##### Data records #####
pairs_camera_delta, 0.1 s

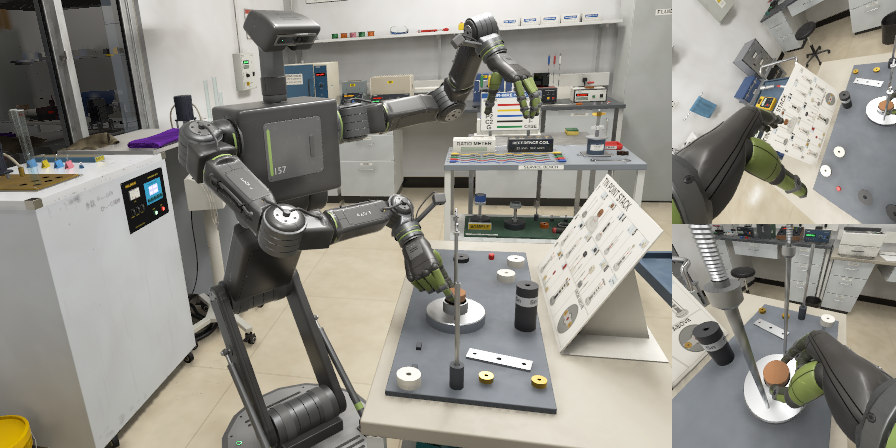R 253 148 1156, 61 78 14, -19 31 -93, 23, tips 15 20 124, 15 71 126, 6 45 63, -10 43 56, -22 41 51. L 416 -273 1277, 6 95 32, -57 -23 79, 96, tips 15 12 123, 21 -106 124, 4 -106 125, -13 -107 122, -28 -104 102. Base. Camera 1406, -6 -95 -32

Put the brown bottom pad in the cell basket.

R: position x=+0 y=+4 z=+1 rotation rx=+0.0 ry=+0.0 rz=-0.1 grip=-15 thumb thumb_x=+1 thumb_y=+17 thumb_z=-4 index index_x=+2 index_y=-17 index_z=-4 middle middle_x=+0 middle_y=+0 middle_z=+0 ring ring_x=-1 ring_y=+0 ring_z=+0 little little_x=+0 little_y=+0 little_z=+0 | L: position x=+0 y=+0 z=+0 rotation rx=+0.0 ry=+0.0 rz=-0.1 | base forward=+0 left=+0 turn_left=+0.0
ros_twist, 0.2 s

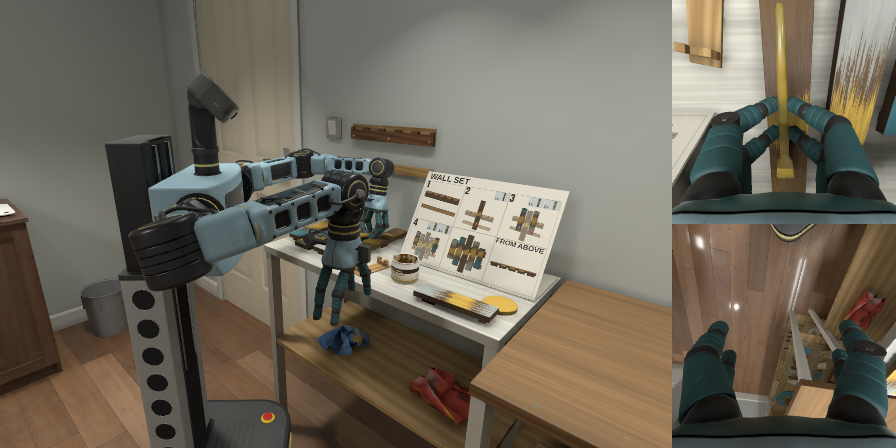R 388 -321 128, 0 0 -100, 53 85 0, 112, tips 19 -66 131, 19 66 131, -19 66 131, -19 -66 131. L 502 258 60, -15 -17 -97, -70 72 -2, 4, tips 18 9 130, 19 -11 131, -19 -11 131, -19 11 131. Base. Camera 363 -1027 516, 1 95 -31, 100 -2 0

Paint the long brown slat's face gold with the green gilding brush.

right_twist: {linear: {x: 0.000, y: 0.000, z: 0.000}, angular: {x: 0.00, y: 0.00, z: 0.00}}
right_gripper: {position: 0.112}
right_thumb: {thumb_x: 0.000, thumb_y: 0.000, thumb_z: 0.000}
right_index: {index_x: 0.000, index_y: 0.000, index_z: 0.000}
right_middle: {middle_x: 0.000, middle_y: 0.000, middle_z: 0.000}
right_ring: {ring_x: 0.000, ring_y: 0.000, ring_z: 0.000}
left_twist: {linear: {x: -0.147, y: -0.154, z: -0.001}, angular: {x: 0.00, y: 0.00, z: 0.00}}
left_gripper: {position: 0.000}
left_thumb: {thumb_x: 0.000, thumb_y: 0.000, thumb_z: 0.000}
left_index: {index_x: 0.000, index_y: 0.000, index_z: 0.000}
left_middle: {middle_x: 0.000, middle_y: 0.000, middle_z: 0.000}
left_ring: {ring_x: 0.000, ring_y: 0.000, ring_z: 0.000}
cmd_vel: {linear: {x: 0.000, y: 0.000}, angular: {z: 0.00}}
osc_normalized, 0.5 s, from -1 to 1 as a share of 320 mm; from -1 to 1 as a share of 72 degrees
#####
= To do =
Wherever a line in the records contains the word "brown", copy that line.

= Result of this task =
Put the brown bottom pad in the cell basket.
Paint the long brown slat's face gold with the green gilding brush.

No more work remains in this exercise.